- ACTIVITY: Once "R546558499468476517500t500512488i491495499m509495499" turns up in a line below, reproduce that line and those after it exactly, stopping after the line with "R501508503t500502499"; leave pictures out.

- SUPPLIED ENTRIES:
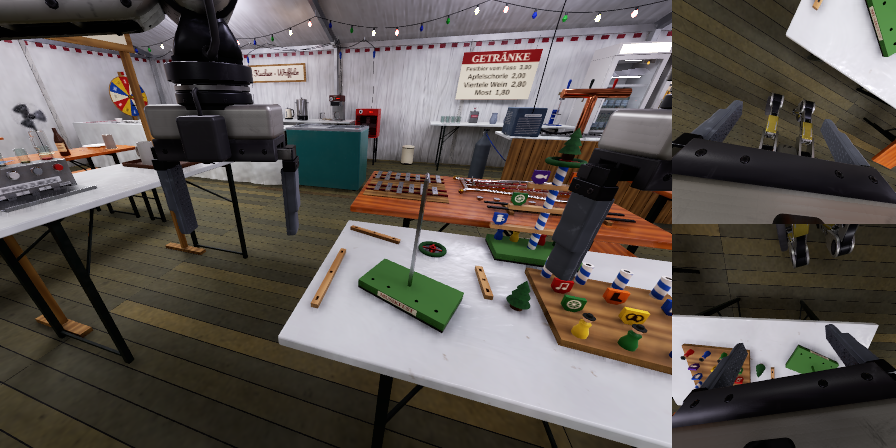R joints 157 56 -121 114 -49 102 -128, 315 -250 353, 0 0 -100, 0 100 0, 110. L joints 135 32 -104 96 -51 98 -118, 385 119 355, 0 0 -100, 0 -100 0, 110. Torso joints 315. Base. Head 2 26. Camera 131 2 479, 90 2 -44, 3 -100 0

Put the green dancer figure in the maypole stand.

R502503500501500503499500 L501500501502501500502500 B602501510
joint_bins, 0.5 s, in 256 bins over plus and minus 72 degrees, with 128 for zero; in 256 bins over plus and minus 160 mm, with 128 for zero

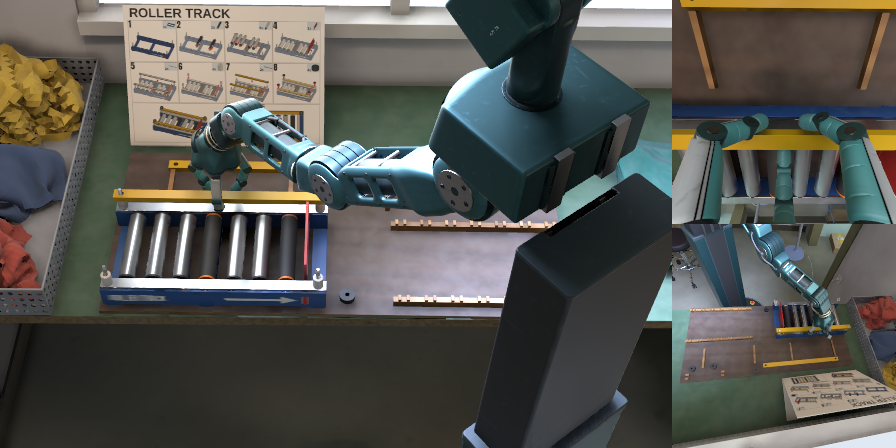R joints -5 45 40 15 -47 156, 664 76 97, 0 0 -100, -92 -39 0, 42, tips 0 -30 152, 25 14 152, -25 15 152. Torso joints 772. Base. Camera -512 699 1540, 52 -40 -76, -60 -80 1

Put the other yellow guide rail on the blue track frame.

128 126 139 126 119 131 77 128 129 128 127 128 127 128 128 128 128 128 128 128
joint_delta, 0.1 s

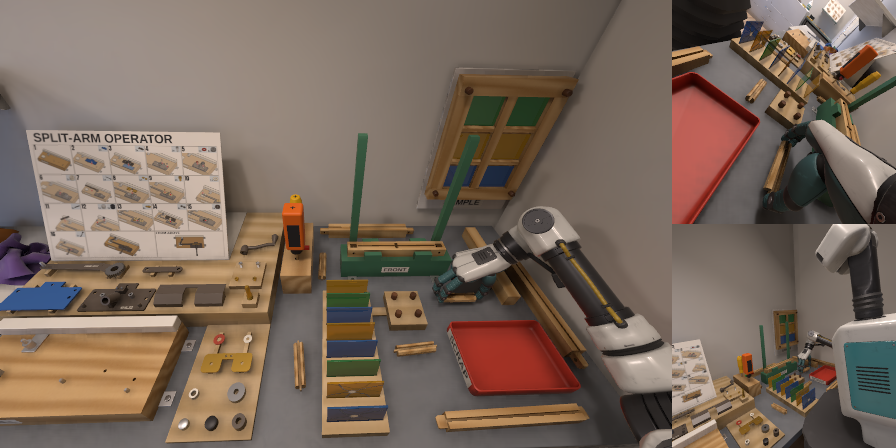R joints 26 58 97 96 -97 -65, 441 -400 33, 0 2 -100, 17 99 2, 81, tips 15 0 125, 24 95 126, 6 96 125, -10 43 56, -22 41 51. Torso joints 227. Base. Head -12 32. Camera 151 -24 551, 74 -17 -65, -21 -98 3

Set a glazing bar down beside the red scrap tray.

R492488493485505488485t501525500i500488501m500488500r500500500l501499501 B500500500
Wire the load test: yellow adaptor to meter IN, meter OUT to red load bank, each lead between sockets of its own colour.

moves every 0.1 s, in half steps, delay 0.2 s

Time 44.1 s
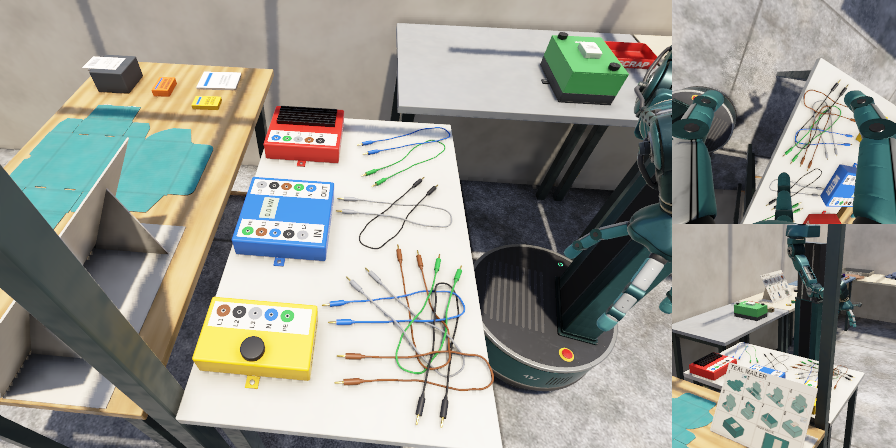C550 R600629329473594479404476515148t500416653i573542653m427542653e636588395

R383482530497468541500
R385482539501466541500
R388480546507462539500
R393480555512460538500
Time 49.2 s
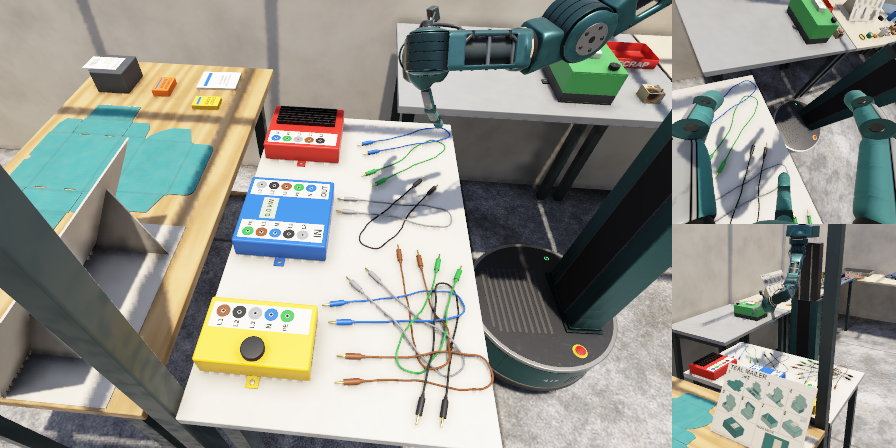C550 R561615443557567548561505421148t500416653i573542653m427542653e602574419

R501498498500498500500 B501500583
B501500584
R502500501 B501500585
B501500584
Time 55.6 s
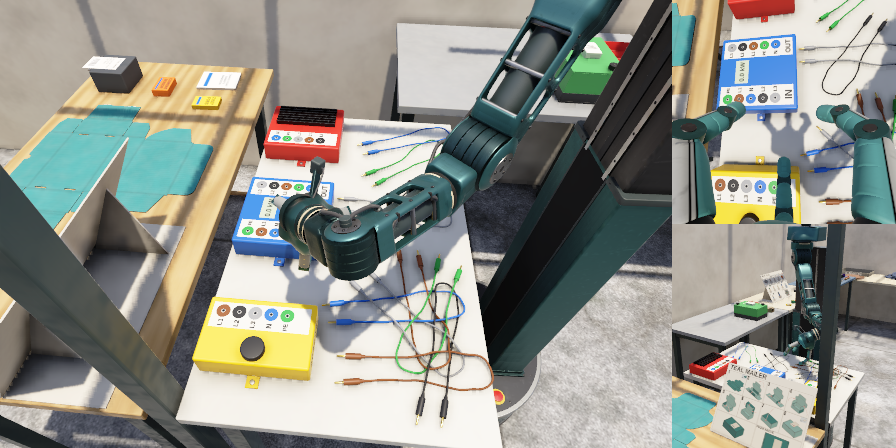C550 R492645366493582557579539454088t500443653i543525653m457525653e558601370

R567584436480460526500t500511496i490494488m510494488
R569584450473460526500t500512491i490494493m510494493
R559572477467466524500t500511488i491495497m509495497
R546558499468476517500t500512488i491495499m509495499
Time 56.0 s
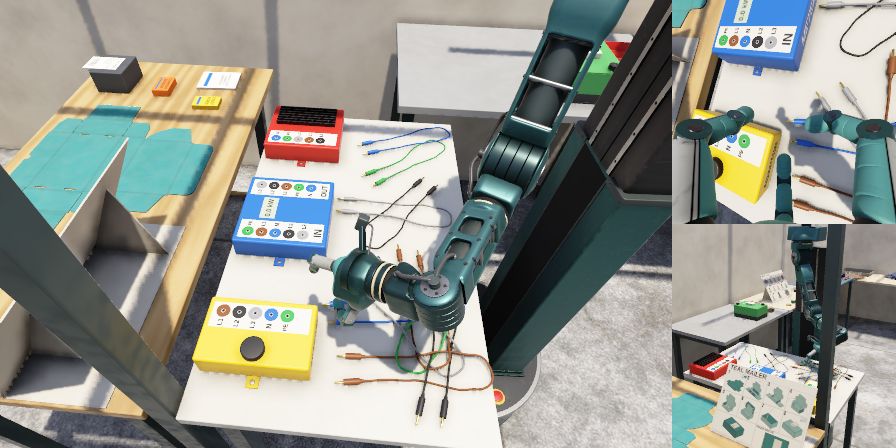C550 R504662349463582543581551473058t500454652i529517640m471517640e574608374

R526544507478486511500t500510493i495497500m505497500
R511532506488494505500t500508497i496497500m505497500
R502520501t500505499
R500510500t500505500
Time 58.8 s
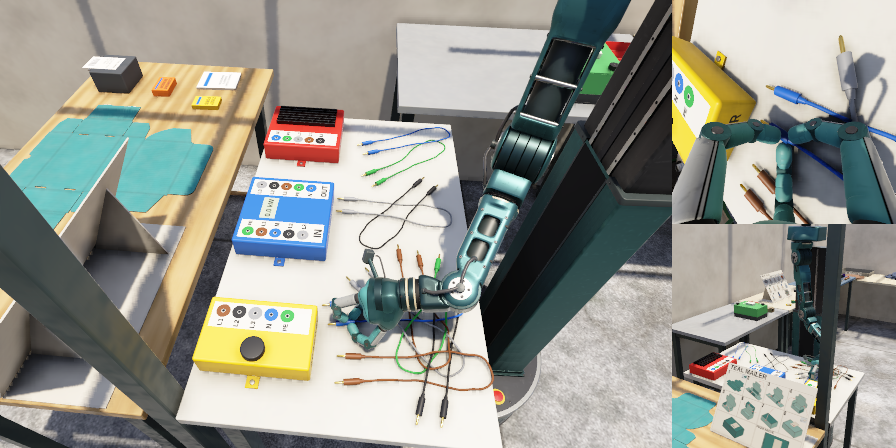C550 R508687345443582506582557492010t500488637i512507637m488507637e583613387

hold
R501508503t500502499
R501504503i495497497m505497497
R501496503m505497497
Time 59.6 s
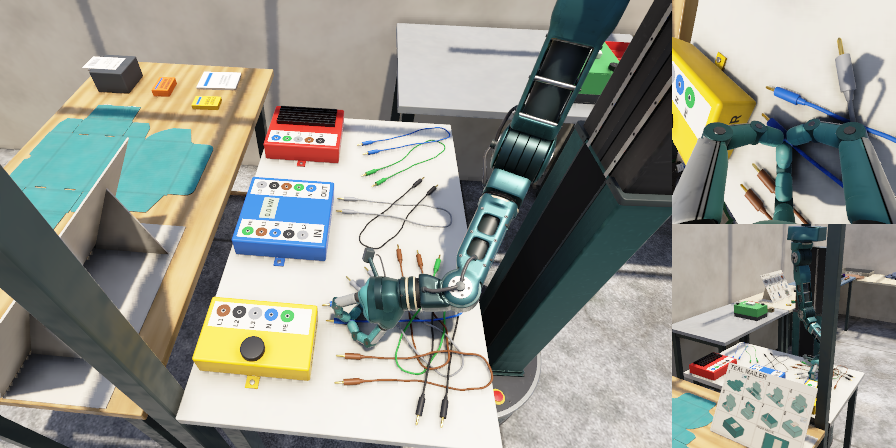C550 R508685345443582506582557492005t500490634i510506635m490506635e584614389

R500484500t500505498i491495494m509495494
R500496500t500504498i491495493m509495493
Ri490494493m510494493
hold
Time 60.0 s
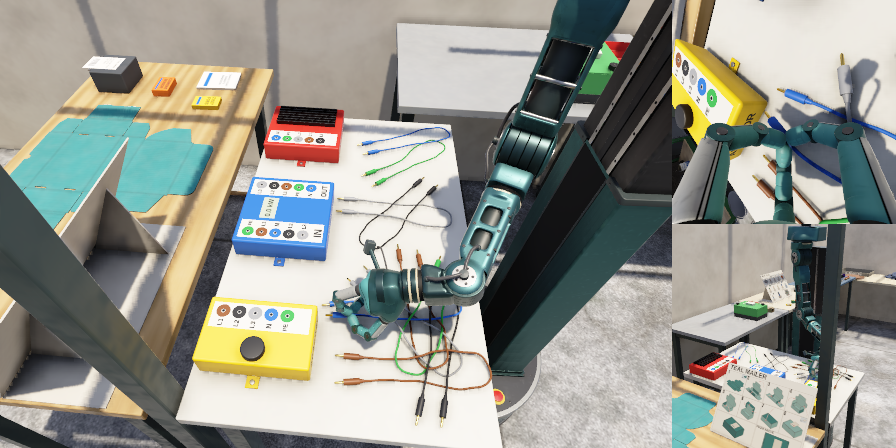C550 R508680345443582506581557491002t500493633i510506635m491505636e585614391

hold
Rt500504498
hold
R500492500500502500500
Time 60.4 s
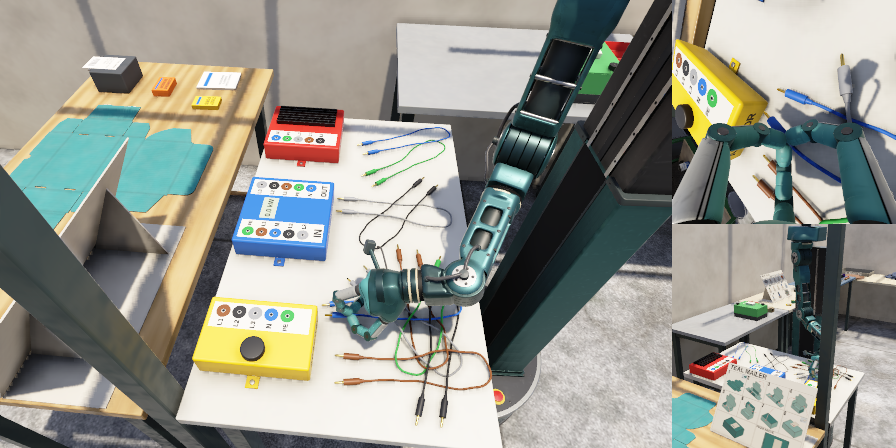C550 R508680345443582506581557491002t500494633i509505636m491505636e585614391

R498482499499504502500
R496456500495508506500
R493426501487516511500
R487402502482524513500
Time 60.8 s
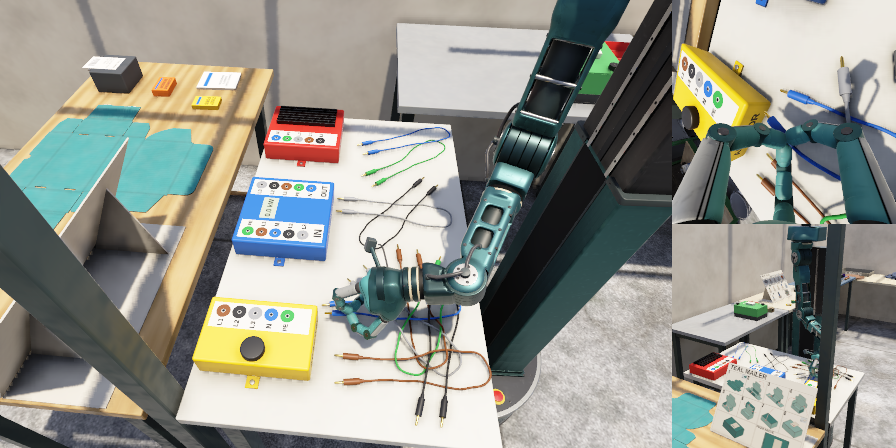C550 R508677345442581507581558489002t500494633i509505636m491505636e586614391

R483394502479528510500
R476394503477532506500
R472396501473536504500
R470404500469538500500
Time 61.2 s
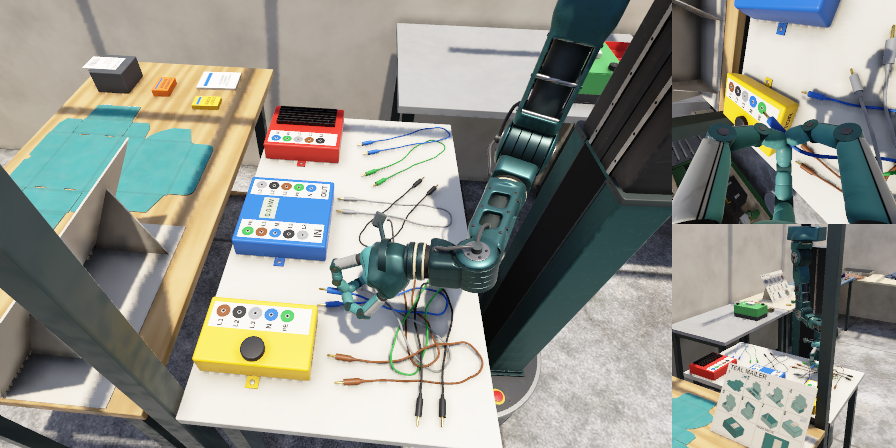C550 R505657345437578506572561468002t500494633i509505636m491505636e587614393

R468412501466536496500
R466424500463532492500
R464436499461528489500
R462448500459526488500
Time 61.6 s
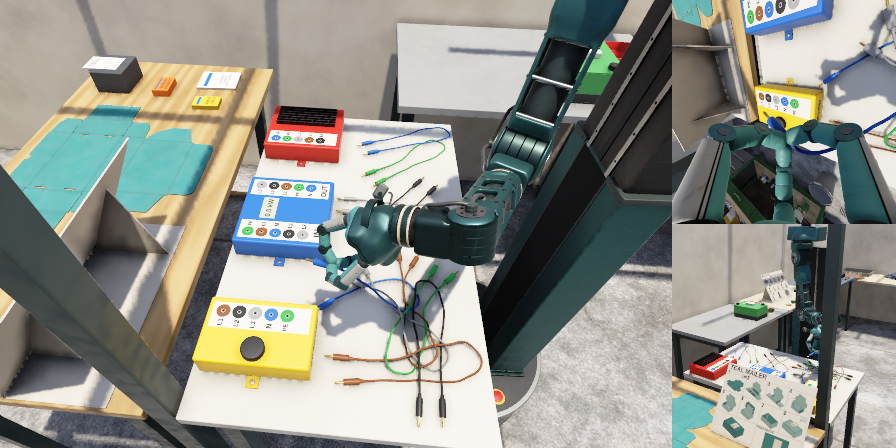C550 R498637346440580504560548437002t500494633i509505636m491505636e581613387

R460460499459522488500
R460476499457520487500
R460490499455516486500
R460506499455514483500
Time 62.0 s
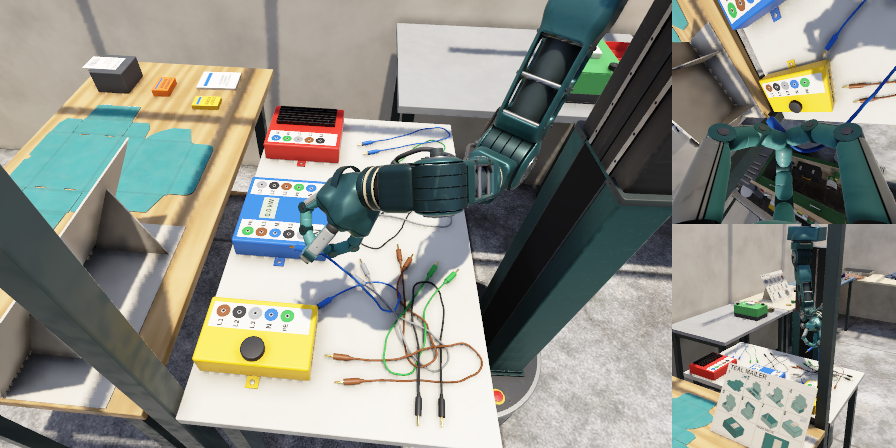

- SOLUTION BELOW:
R546558499468476517500t500512488i491495499m509495499
Time 56.0 s
C550 R504662349463582543581551473058t500454652i529517640m471517640e574608374

R526544507478486511500t500510493i495497500m505497500
R511532506488494505500t500508497i496497500m505497500
R502520501t500505499
R500510500t500505500
Time 58.8 s
C550 R508687345443582506582557492010t500488637i512507637m488507637e583613387

hold
R501508503t500502499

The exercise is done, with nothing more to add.